Is the H100 available or something? I think I would have some use for it to generate stuff with a larger sized LLM for experimenting with stuff (I want to try seeing if I can generate a dataset to finetune a smaller model using a much larger one)

patent blaze
#

yeah sure, dm me a list of dependencies (or repo to clone) and an ed25519 ssh pub key

humble valley
#

I really just need something like llama.cpp server or something compatible with the OpenAI API and an IP and port to connect to, I have code on my end that can use that

#

I don't even know how to use SSH, never used it

humble valley
rustic jay
patent blaze
rustic jay
#

dang inferencing really is bottlenecked by memory bandwidth due to it not taking advantage of 3D tensor compute

#

afaik PCIe version of the H100 only has like 2TB/s bandwidth?

#

which is roughly similar to the A100

patent blaze
#

Yeah, its fine i think

rustic jay
#

H100 is more suited for training imo

#

because training actually took advantage of the entire 3D tensor, although you still need high batch size for it but H100 got all the vram so LULE

patent blaze
#

It is still more efficient than the A100

rustic jay
#

mhm

#

its just during inferencing, PCIe H100 will only slightly outperforms A100

#

but training... H100 my beloved....

#

its more of the problem that inferencing only does single vector input whereas training may took advantage of batch processing which means.... multi vector input!

patent blaze
#

Yeah, yeah.

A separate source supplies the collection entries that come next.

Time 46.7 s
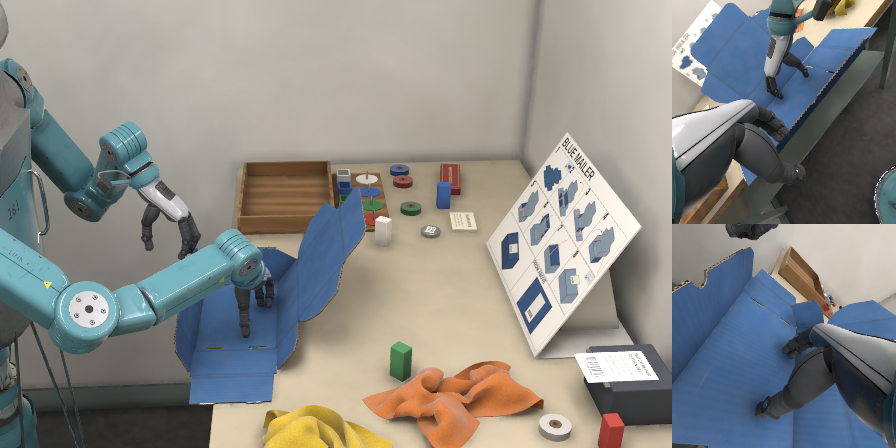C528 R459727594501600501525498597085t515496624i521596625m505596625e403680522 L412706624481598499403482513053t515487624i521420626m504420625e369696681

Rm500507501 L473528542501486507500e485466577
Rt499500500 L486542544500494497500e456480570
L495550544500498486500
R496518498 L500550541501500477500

I usually use it for training too

rustic jay
#

what did you train SMOCUS

patent blaze
#

a lot of multimodal language models

rustic jay
#

holy

patent blaze
#

I have my own architecture I'm working on

rustic jay
#

lucky mf got the budget asdhseubfebfbdsdbewbdfwe

vestal rose
#

im going to lose it

patent blaze
#

and instead of buying me a tesla I bought a H100

dapper arrow
#

hi, would be great if I could run a llm finetuning job on your h100, need preferrably 100% of the Vram, 50% would be possibly good enough if not possible.

patent blaze
#

ok.

#

you need to be NixOS confirm

dapper arrow
patent blaze
#

your app needs to be packaged with NixOS. include a flake.nix file instead of a requirements.txt file. since there is just the nix package manager :(

dapper arrow
patent blaze
#

yeah

#

I can explain it to you when I'm not busy playing rocket league xD

dapper arrow
patent blaze
#

thats basically what you need

#
{
  description = "My AI Project";
  inputs = {
    nix-ai.url = "git+https://git.wavelens.io/public/nix-ai";
  };

  outputs = { nix-ai, ... }: nix-ai.lib.mkFlake {
    presets = {
      jupyter = true;
      torch = true;
    };

    packages = [ "jq" ];
    pythonPackages = [ "tqdm" ];
    environmentVariables = {
      HF_HOME = ".cache/huggingface";
    };
  };
}
patent blaze
#

or you join the vc and I explain it to you.